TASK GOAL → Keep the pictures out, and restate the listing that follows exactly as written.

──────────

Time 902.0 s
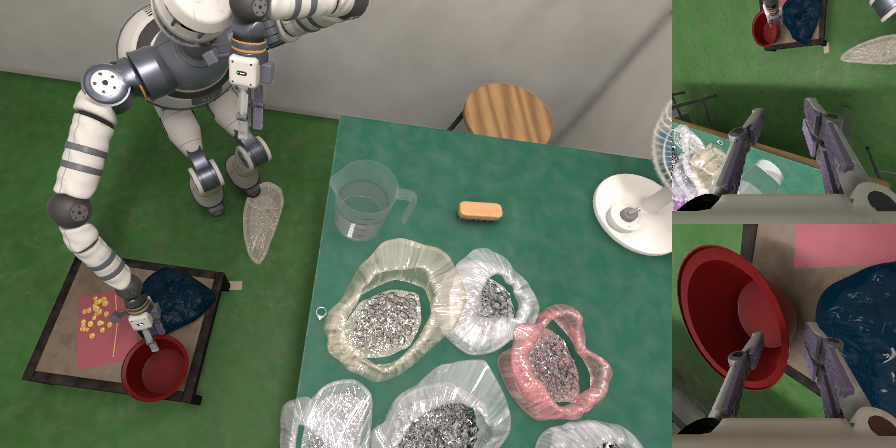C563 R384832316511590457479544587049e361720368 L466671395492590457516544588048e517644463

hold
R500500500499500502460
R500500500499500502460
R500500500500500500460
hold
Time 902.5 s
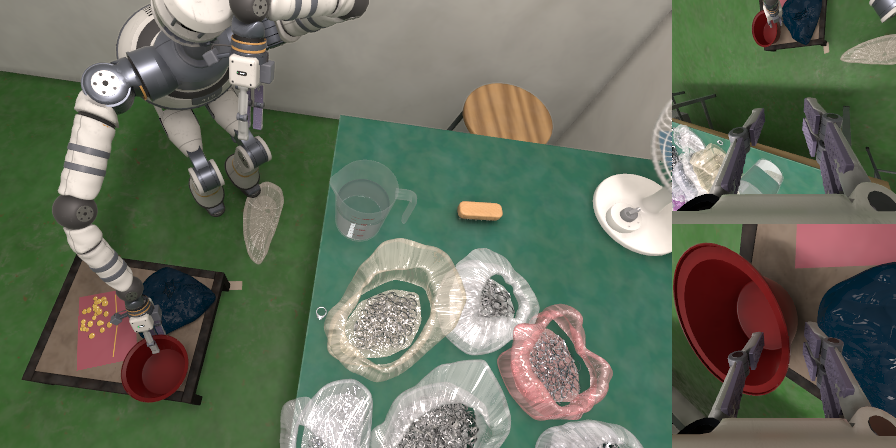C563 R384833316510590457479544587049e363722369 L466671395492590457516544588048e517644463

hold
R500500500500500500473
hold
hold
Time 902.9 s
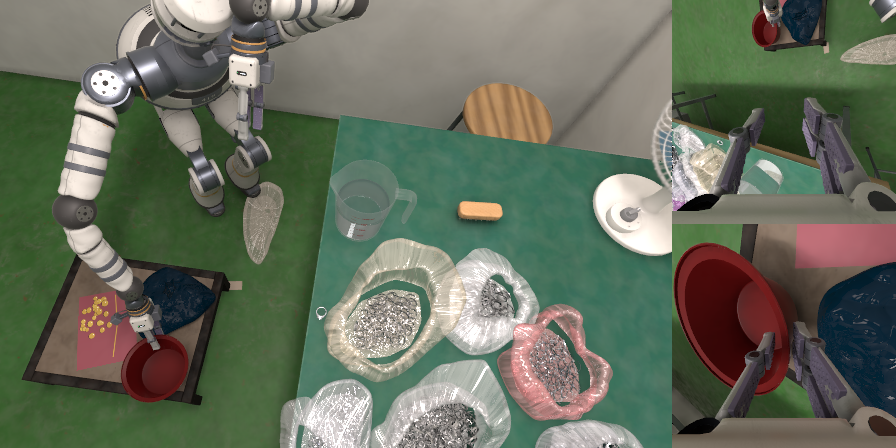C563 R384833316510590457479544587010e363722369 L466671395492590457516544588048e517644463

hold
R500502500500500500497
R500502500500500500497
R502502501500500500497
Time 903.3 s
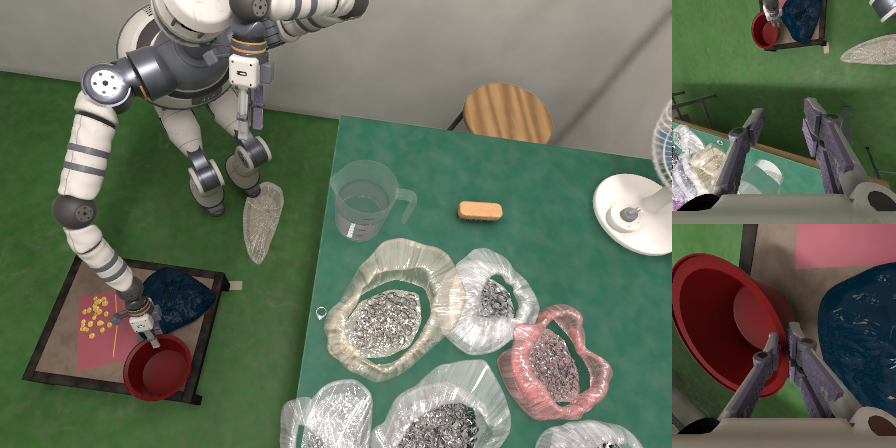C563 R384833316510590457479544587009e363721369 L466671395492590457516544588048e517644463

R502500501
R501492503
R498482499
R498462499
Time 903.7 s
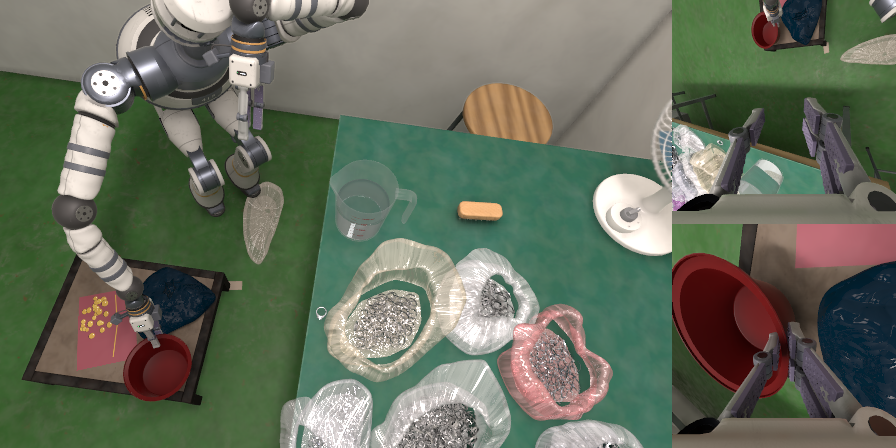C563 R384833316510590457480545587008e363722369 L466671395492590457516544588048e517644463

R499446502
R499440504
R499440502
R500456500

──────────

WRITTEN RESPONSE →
Time 902.0 s
C563 R384832316511590457479544587049e361720368 L466671395492590457516544588048e517644463

hold
R500500500499500502460
R500500500499500502460
R500500500500500500460
hold
Time 902.5 s
C563 R384833316510590457479544587049e363722369 L466671395492590457516544588048e517644463

hold
R500500500500500500473
hold
hold
Time 902.9 s
C563 R384833316510590457479544587010e363722369 L466671395492590457516544588048e517644463

hold
R500502500500500500497
R500502500500500500497
R502502501500500500497
Time 903.3 s
C563 R384833316510590457479544587009e363721369 L466671395492590457516544588048e517644463

R502500501
R501492503
R498482499
R498462499
Time 903.7 s
C563 R384833316510590457480545587008e363722369 L466671395492590457516544588048e517644463

R499446502
R499440504
R499440502
R500456500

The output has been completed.